The lay-offs will help Osram save 260 million euros ($349 million) in annual costs through 2017, the Munich-based company said in a statement yesterday. The new cuts add to an older plan to scrap 8,700 positions by the end of this fiscal year. The company had 35,108 employees as of Sept. 30.
Osram was spun off last year from Siemens AG (SIE) as Europe’s largest engineering company divests units with profitability or growth potential it deems inadequate. Amid a shift in the lighting industry toward light-emitting diodes, which are smaller, more energy-efficient and have longer lifespans than traditional bulbs, Osram cut its full-year earnings target May 28, saying revenue would remain flat or at best increase moderately.
“We have always stressed that the transformation of the lighting market will also continue after 2014 and that it will require additional capacity adjustments,” Chief Executive Officer Wolfgang Dehen said in the statement. The company needs a cost structure that is appropriate to the size of the company, he said.
Tumbling Sales
Adjusted earnings before interest, taxes and amortization increased 9.5 percent to 104 million euros in the third fiscal quarter, Osram said in a separate e-mailed statement. The average estimate of five analysts surveyed by Bloomberg was 100 million euros. Revenue tumbled 5.9 percent to 1.2 billion euros, with sales in the classic lamps division falling 14 percent.“This will raise the question of the ongoing restructuring level needed at Osram in the future,” Morgan Stanley analysts including Lucie Carrier and Ben Uglow said in a note to clients. “This is also symptomatic of the significant challenges faced by the company.”
The stock gained as much as 2.9 percent in Frankfurt trading today and was up 1.5 percent as of 9:04 a.m., valuing the company at 3.6 billion euros. Before today, the stock has dropped 17 percent this year.
Dutch rival Royal Philips NV (PHIA) in June said it will merge some lighting units into a 1.4 billion-euro standalone company to share research and development costs with outside investors, echoing the move by Siemens to spin off Osram.
Replacement Rates
As replacement rates decline because of the longer lifespan of LEDs, Osram and Amsterdam-based Philips are seeking to stabilize revenue with multi-year contracts to install complex lighting systems for whole cities from Washington D.C. to Amsterdam and equip buildings such as Paris’ Notre Dame cathedral with luminaires.Osram’s earlier job cuts program had sought 1.2 billion euros in savings by the end of this fiscal year, which runs through Sept. 30. The savings had totaled 760 million by the end of June, with 118 million euros of cost cuts realized in the three preceding months.

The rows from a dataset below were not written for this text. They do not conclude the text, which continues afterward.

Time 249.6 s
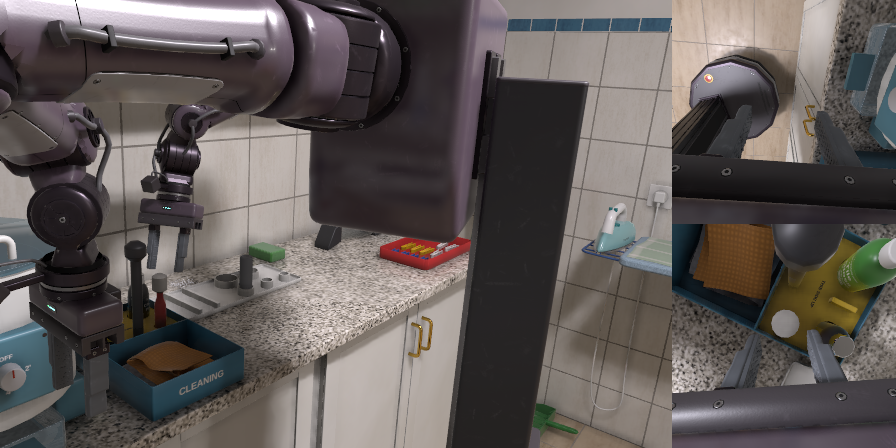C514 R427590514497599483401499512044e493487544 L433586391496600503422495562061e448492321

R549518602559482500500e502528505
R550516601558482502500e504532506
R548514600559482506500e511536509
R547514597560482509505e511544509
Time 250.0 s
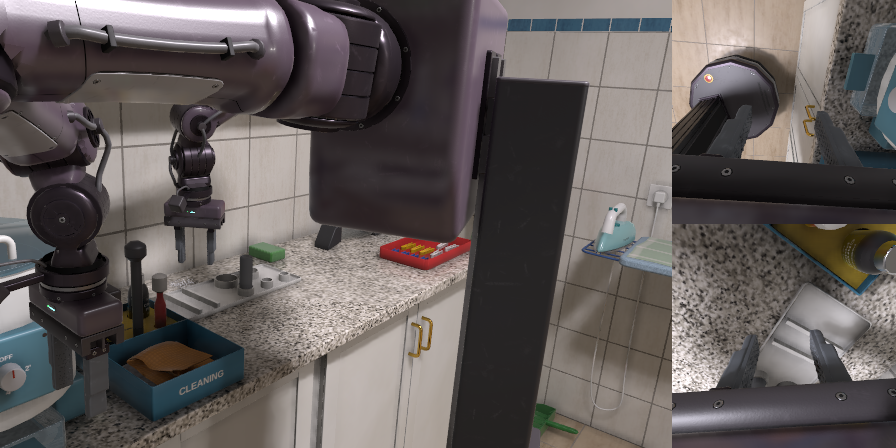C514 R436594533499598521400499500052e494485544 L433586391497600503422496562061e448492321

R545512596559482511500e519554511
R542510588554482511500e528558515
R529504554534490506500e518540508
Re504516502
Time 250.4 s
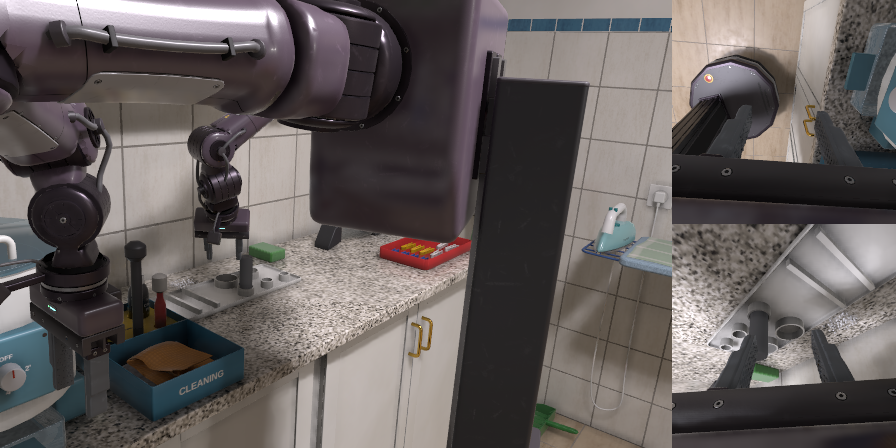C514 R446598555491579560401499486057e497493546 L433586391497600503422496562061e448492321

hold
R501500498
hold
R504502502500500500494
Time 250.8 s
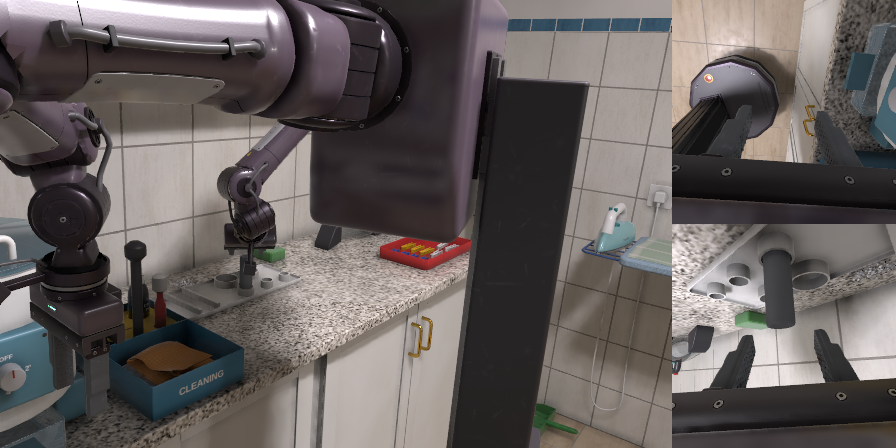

Of the job cuts announced yesterday, 1,700 will go in Germany and 6,100 elsewhere, affecting traditional lighting manufacturing jobs as well as sales and administrative functions. The program will cost about 450 million euros, Osram said.
Since this second round of cuts “is likely to involve more white-collar workers, we could imagine that the savings might be even higher,” Frankfurt-based Deutsche Bank analyst Uwe Schupp said in a note to clients. “The flip side is that we think that cash costs are higher this time, but this simply means that buy-backs have become less likely now.”